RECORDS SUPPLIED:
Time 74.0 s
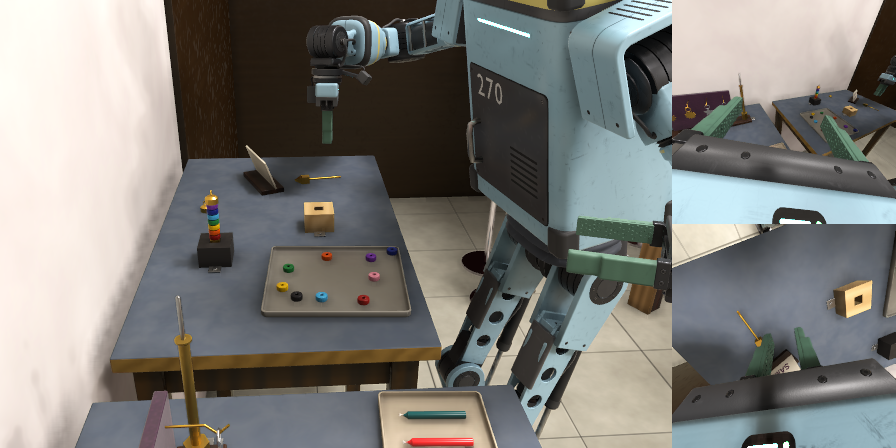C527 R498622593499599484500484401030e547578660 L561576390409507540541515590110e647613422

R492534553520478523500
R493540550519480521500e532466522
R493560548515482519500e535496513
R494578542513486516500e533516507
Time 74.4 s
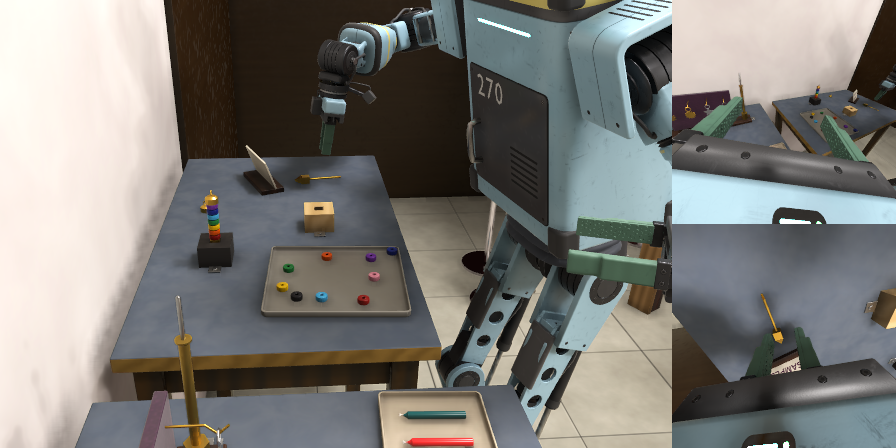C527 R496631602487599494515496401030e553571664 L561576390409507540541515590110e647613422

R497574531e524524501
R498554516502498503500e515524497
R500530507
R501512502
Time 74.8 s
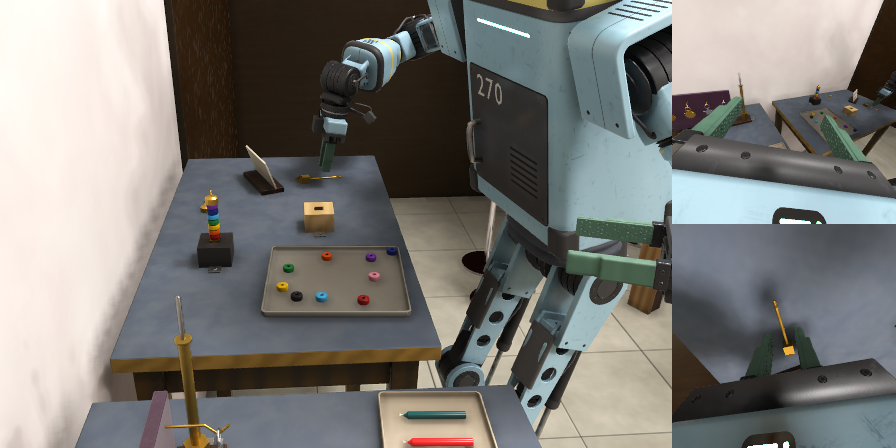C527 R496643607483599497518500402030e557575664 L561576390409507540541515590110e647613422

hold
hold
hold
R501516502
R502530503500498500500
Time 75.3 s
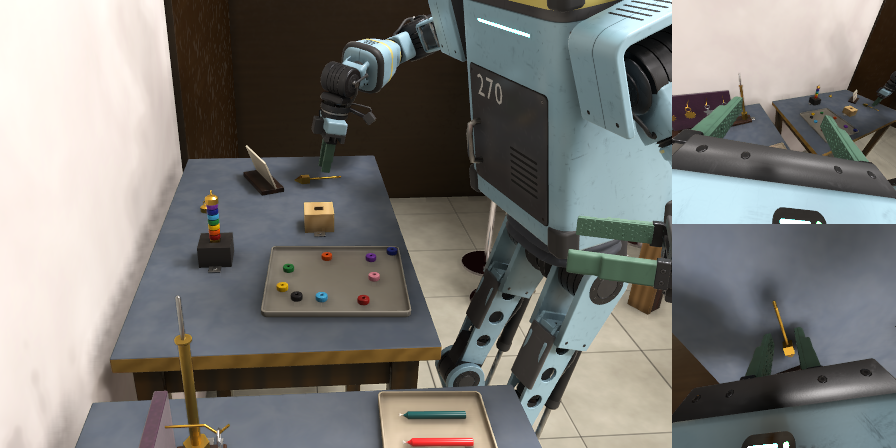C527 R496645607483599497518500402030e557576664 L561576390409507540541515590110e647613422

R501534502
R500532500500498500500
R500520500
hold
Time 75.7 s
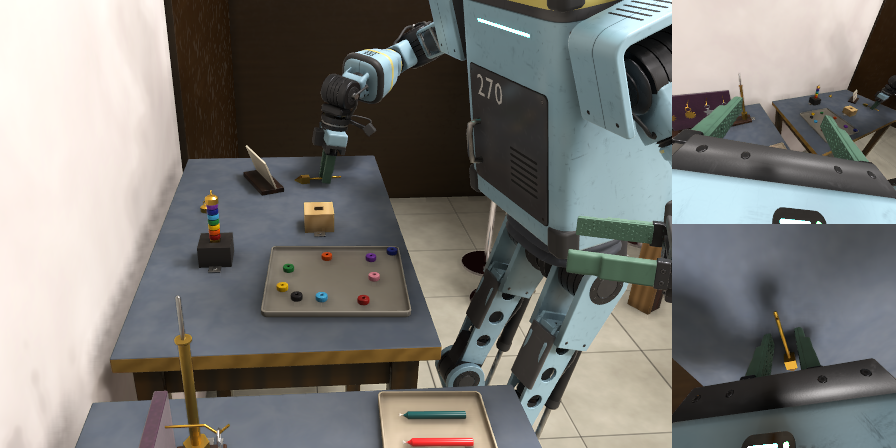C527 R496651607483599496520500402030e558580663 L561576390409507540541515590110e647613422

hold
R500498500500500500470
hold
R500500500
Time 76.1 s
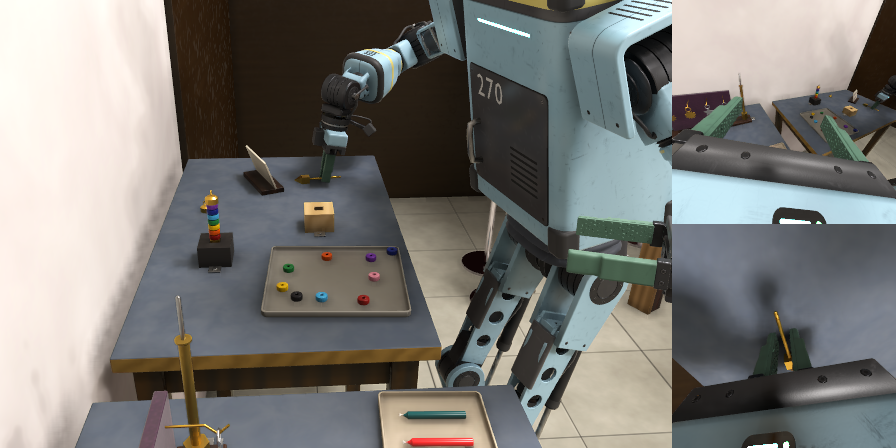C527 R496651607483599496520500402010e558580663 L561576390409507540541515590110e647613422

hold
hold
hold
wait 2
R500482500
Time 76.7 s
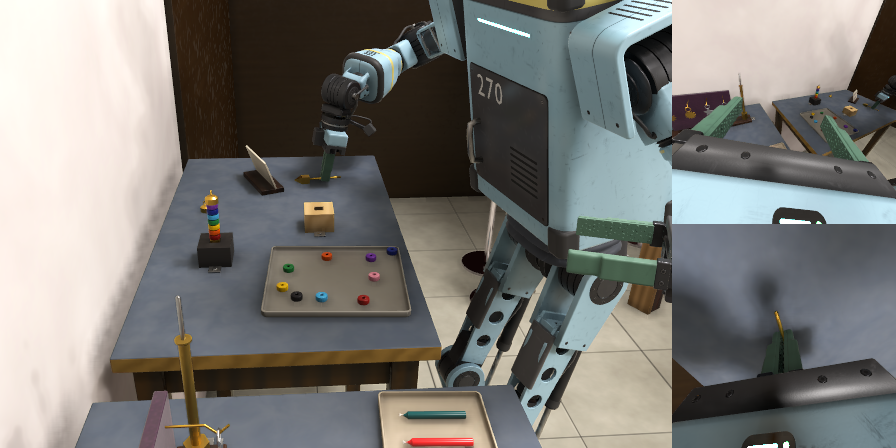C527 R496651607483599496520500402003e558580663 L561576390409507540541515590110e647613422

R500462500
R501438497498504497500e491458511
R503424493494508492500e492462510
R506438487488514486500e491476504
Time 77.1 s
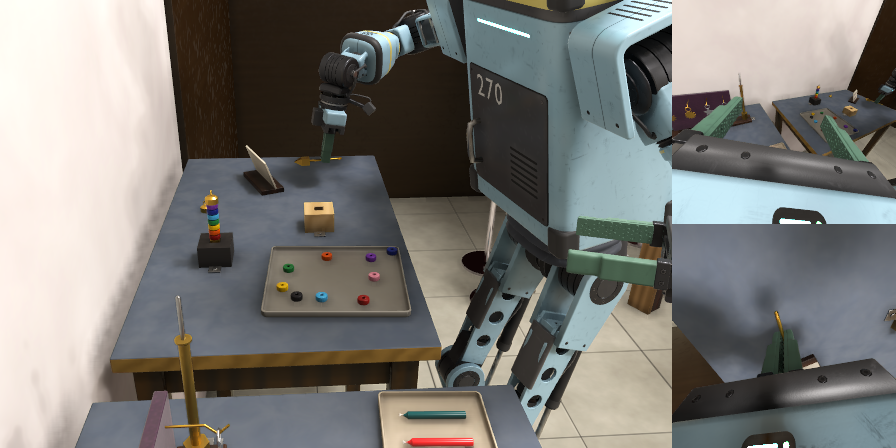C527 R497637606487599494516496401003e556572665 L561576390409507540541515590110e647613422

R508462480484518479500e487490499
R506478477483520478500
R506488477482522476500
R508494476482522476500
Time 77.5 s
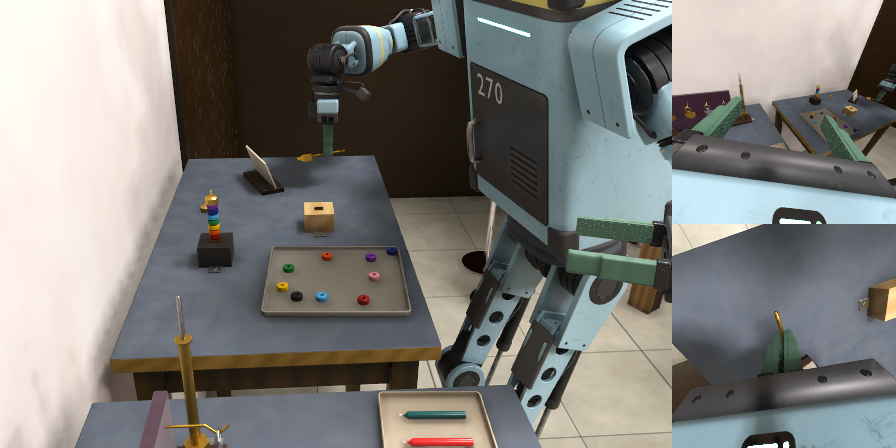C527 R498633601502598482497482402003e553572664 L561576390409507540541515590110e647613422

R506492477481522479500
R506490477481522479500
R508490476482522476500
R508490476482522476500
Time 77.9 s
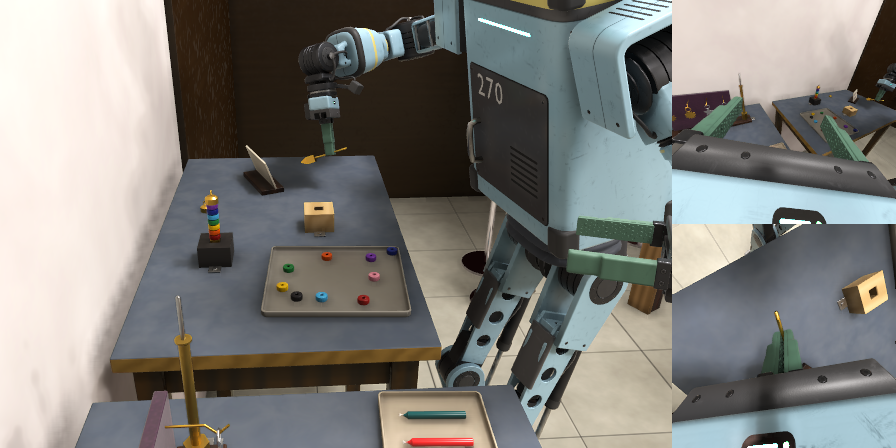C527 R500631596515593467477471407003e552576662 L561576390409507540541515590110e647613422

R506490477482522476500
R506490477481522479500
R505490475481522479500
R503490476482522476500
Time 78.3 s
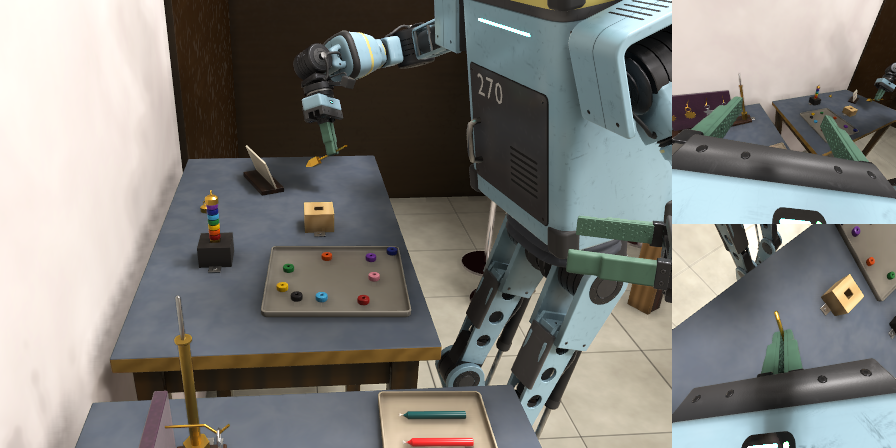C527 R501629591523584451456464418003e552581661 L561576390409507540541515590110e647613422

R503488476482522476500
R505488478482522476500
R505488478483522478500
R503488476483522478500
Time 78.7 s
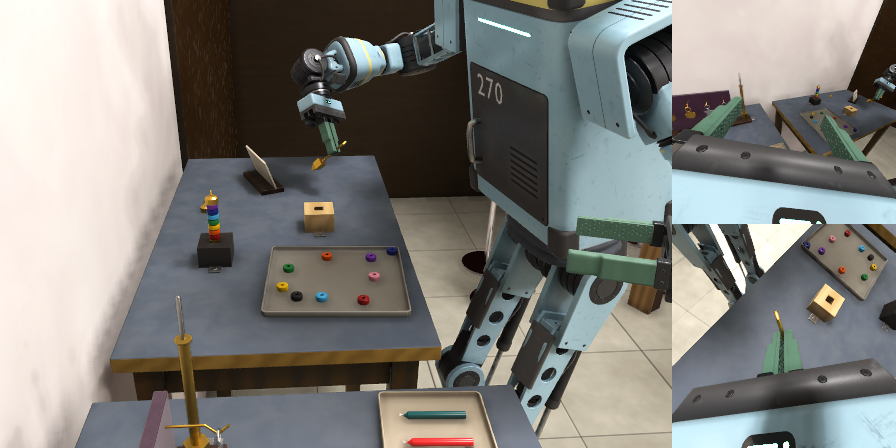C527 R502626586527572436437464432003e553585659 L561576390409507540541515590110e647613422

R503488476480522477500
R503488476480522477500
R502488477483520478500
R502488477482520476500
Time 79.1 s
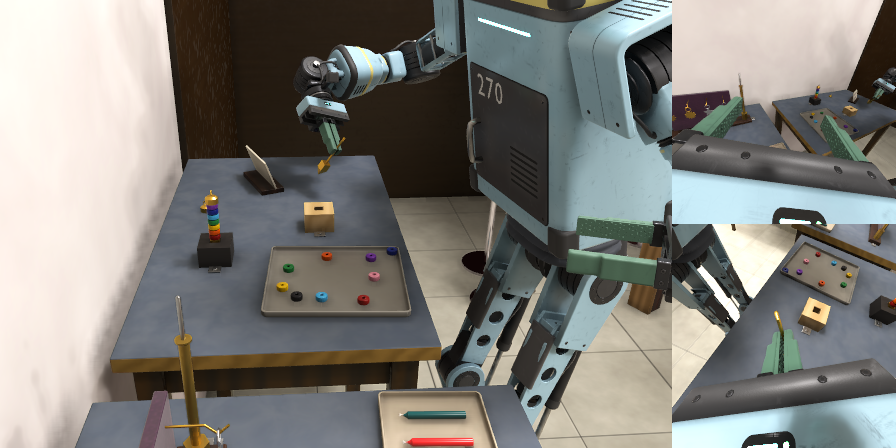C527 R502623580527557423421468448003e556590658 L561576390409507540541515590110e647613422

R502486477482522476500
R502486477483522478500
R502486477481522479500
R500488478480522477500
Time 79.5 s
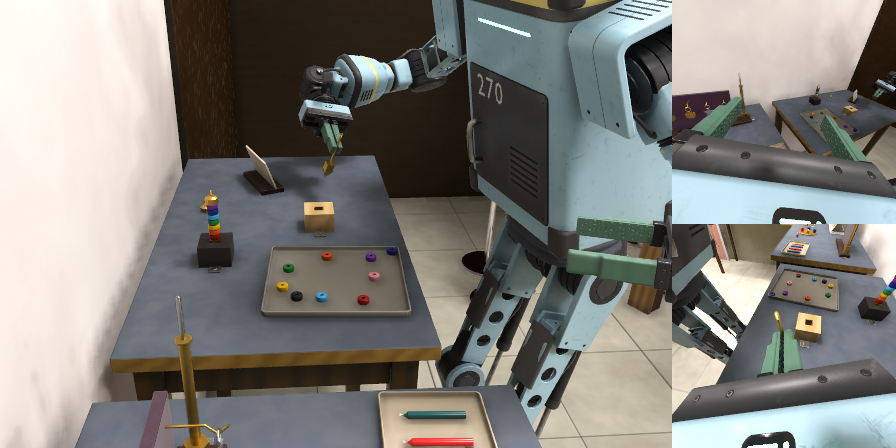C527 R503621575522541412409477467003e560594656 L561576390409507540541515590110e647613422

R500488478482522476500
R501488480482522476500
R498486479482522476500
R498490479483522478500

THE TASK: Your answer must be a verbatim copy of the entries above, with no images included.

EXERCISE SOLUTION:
Time 74.0 s
C527 R498622593499599484500484401030e547578660 L561576390409507540541515590110e647613422

R492534553520478523500
R493540550519480521500e532466522
R493560548515482519500e535496513
R494578542513486516500e533516507
Time 74.4 s
C527 R496631602487599494515496401030e553571664 L561576390409507540541515590110e647613422

R497574531e524524501
R498554516502498503500e515524497
R500530507
R501512502
Time 74.8 s
C527 R496643607483599497518500402030e557575664 L561576390409507540541515590110e647613422

hold
hold
hold
R501516502
R502530503500498500500
Time 75.3 s
C527 R496645607483599497518500402030e557576664 L561576390409507540541515590110e647613422

R501534502
R500532500500498500500
R500520500
hold
Time 75.7 s
C527 R496651607483599496520500402030e558580663 L561576390409507540541515590110e647613422

hold
R500498500500500500470
hold
R500500500
Time 76.1 s
C527 R496651607483599496520500402010e558580663 L561576390409507540541515590110e647613422

hold
hold
hold
wait 2
R500482500
Time 76.7 s
C527 R496651607483599496520500402003e558580663 L561576390409507540541515590110e647613422

R500462500
R501438497498504497500e491458511
R503424493494508492500e492462510
R506438487488514486500e491476504
Time 77.1 s
C527 R497637606487599494516496401003e556572665 L561576390409507540541515590110e647613422

R508462480484518479500e487490499
R506478477483520478500
R506488477482522476500
R508494476482522476500
Time 77.5 s
C527 R498633601502598482497482402003e553572664 L561576390409507540541515590110e647613422

R506492477481522479500
R506490477481522479500
R508490476482522476500
R508490476482522476500
Time 77.9 s
C527 R500631596515593467477471407003e552576662 L561576390409507540541515590110e647613422

R506490477482522476500
R506490477481522479500
R505490475481522479500
R503490476482522476500
Time 78.3 s
C527 R501629591523584451456464418003e552581661 L561576390409507540541515590110e647613422

R503488476482522476500
R505488478482522476500
R505488478483522478500
R503488476483522478500
Time 78.7 s
C527 R502626586527572436437464432003e553585659 L561576390409507540541515590110e647613422

R503488476480522477500
R503488476480522477500
R502488477483520478500
R502488477482520476500
Time 79.1 s
C527 R502623580527557423421468448003e556590658 L561576390409507540541515590110e647613422

R502486477482522476500
R502486477483522478500
R502486477481522479500
R500488478480522477500
Time 79.5 s
C527 R503621575522541412409477467003e560594656 L561576390409507540541515590110e647613422

R500488478482522476500
R501488480482522476500
R498486479482522476500
R498490479483522478500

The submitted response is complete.